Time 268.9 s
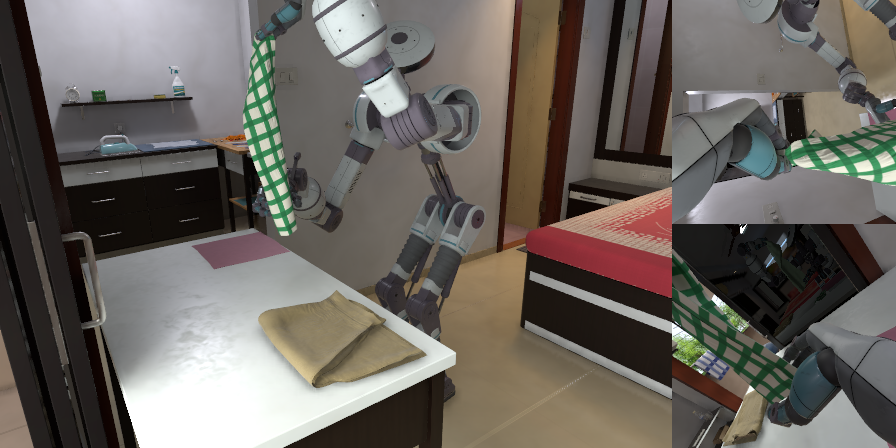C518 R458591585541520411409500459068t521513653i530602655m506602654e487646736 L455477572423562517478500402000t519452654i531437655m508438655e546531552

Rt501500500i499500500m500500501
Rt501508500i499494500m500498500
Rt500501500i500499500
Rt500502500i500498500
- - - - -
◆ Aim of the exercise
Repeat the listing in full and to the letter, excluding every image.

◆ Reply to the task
Time 268.9 s
C518 R458591585541520411409500459068t521513653i530602655m506602654e487646736 L455477572423562517478500402000t519452654i531437655m508438655e546531552

Rt501500500i499500500m500500501
Rt501508500i499494500m500498500
Rt500501500i500499500
Rt500502500i500498500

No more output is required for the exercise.